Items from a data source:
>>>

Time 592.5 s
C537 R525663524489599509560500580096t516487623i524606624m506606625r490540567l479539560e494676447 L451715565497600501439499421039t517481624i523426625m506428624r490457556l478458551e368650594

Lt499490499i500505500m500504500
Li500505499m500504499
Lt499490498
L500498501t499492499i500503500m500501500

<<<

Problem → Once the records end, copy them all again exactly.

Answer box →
Time 592.5 s
C537 R525663524489599509560500580096t516487623i524606624m506606625r490540567l479539560e494676447 L451715565497600501439499421039t517481624i523426625m506428624r490457556l478458551e368650594

Lt499490499i500505500m500504500
Li500505499m500504499
Lt499490498
L500498501t499492499i500503500m500501500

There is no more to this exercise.